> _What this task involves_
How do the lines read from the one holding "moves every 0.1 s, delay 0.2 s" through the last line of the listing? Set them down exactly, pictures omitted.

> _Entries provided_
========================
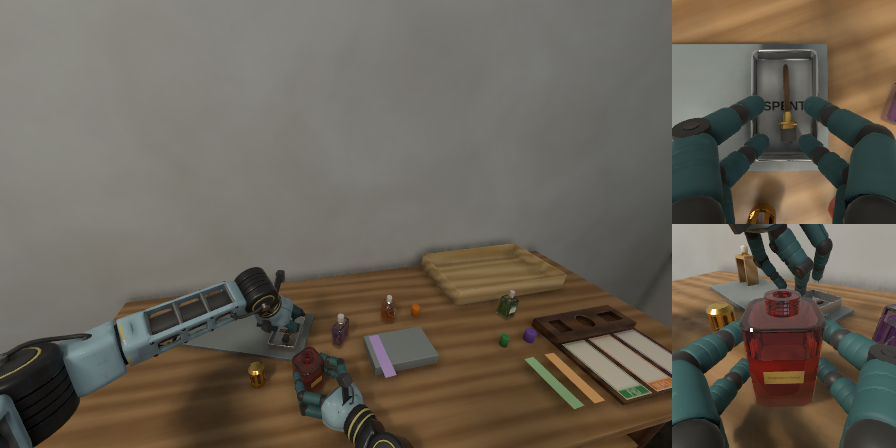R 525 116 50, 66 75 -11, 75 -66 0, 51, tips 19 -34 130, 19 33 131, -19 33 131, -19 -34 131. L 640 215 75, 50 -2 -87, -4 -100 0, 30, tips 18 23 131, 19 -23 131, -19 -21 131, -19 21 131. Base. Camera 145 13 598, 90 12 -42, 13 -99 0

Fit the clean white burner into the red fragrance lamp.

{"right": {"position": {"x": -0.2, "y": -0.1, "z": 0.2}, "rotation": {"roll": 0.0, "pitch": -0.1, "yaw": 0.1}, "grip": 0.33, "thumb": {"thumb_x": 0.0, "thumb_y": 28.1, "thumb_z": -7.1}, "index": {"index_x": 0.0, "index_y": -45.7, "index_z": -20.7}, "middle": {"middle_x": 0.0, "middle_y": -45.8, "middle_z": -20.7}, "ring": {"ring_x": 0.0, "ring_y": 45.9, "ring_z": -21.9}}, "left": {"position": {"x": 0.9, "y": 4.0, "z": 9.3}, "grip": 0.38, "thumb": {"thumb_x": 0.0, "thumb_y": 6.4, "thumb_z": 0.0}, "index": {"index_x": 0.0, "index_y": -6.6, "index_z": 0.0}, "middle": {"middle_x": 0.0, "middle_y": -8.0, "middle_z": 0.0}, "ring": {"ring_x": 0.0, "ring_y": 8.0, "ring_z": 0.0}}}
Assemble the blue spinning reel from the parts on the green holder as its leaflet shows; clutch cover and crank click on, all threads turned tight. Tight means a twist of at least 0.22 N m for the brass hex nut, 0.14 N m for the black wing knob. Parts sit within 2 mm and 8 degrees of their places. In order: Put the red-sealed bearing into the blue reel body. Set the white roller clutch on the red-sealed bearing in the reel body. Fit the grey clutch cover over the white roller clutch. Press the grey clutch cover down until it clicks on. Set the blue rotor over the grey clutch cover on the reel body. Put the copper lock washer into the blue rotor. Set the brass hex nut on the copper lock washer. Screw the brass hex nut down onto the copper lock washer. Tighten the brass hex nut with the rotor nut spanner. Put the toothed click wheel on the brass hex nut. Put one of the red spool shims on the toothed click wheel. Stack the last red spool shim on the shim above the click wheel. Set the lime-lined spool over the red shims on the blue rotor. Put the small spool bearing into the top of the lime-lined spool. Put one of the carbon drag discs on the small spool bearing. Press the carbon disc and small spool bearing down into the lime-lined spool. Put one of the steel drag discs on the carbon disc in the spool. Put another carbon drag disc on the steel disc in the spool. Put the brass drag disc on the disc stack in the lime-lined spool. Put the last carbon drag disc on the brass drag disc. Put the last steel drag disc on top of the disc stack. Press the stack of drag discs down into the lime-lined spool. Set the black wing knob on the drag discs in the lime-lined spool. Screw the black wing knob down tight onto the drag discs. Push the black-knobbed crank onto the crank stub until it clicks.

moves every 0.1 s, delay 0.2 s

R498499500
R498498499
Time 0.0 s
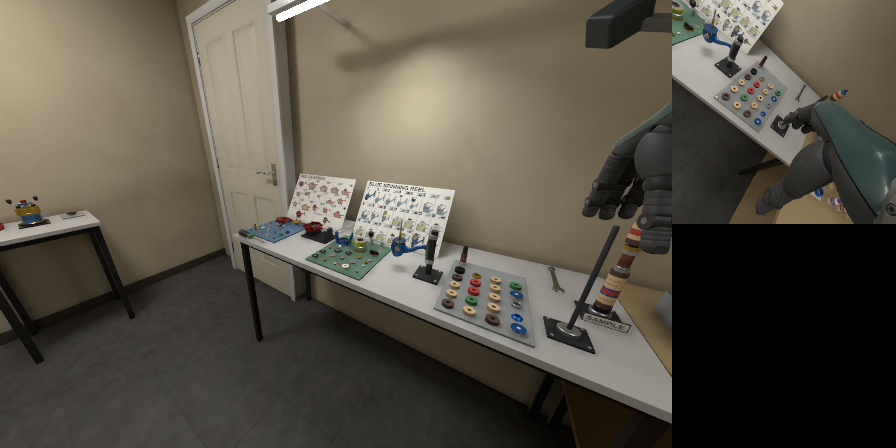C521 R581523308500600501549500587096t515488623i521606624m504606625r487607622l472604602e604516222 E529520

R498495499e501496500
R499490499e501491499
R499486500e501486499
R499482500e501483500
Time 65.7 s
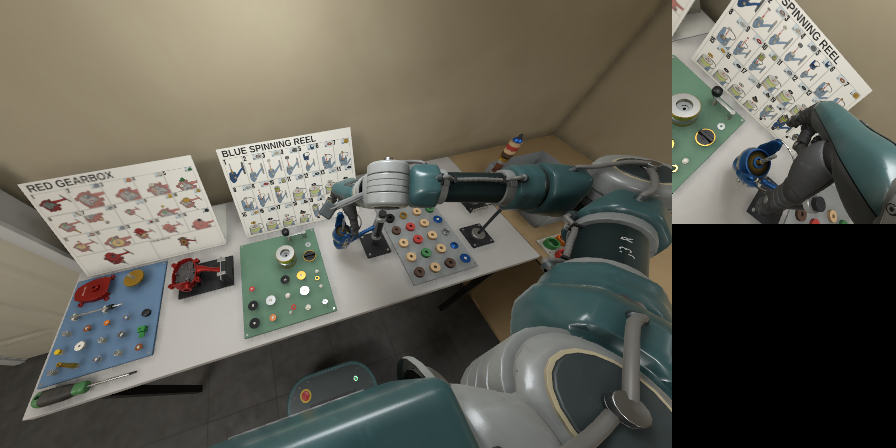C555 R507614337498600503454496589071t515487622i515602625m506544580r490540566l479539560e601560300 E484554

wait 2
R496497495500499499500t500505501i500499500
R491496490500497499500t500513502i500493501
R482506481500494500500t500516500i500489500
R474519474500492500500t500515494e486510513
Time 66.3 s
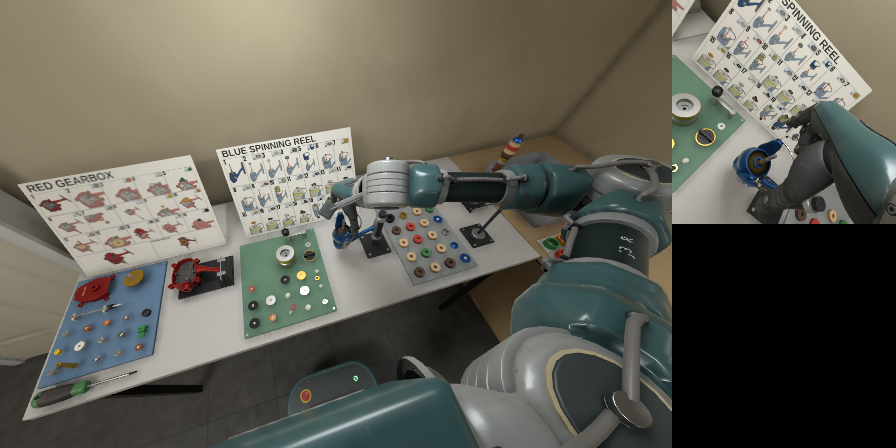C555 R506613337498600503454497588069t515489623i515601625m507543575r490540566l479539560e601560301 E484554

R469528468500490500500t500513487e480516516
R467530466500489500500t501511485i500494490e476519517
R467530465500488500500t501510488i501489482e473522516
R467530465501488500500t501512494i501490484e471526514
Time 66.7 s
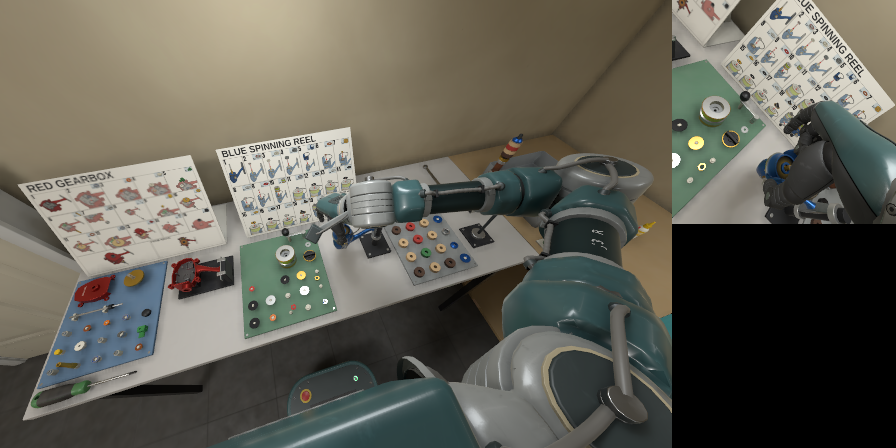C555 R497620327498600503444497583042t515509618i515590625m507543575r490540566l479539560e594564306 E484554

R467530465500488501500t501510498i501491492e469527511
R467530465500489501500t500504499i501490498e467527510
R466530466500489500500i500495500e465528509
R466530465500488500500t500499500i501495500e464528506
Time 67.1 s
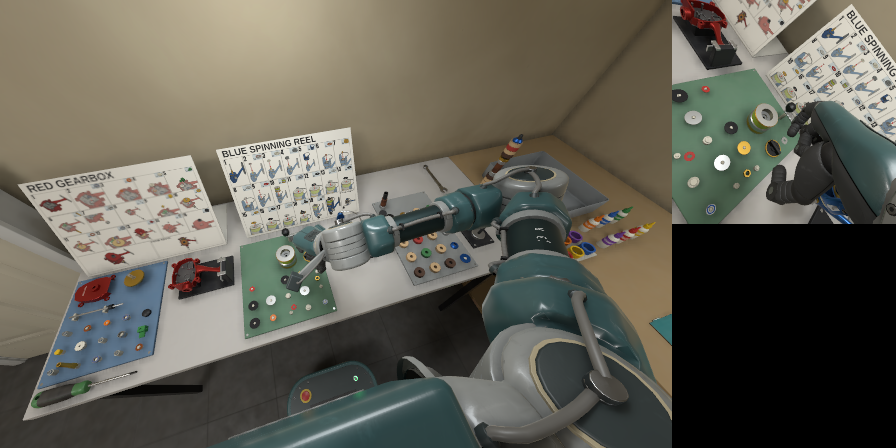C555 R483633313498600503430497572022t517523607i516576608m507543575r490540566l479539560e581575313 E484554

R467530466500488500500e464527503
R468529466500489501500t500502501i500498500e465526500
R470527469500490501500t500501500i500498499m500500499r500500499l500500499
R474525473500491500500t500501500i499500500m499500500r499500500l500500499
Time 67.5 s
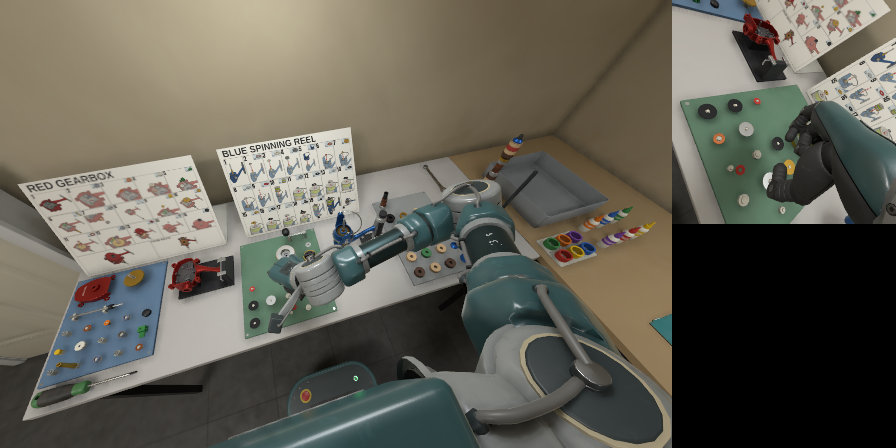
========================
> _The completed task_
moves every 0.1 s, delay 0.2 s

R498499500
R498498499
Time 0.0 s
C521 R581523308500600501549500587096t515488623i521606624m504606625r487607622l472604602e604516222 E529520

R498495499e501496500
R499490499e501491499
R499486500e501486499
R499482500e501483500
Time 65.7 s
C555 R507614337498600503454496589071t515487622i515602625m506544580r490540566l479539560e601560300 E484554

wait 2
R496497495500499499500t500505501i500499500
R491496490500497499500t500513502i500493501
R482506481500494500500t500516500i500489500
R474519474500492500500t500515494e486510513
Time 66.3 s
C555 R506613337498600503454497588069t515489623i515601625m507543575r490540566l479539560e601560301 E484554

R469528468500490500500t500513487e480516516
R467530466500489500500t501511485i500494490e476519517
R467530465500488500500t501510488i501489482e473522516
R467530465501488500500t501512494i501490484e471526514
Time 66.7 s
C555 R497620327498600503444497583042t515509618i515590625m507543575r490540566l479539560e594564306 E484554

R467530465500488501500t501510498i501491492e469527511
R467530465500489501500t500504499i501490498e467527510
R466530466500489500500i500495500e465528509
R466530465500488500500t500499500i501495500e464528506
Time 67.1 s
C555 R483633313498600503430497572022t517523607i516576608m507543575r490540566l479539560e581575313 E484554

R467530466500488500500e464527503
R468529466500489501500t500502501i500498500e465526500
R470527469500490501500t500501500i500498499m500500499r500500499l500500499
R474525473500491500500t500501500i499500500m499500500r499500500l500500499
Time 67.5 s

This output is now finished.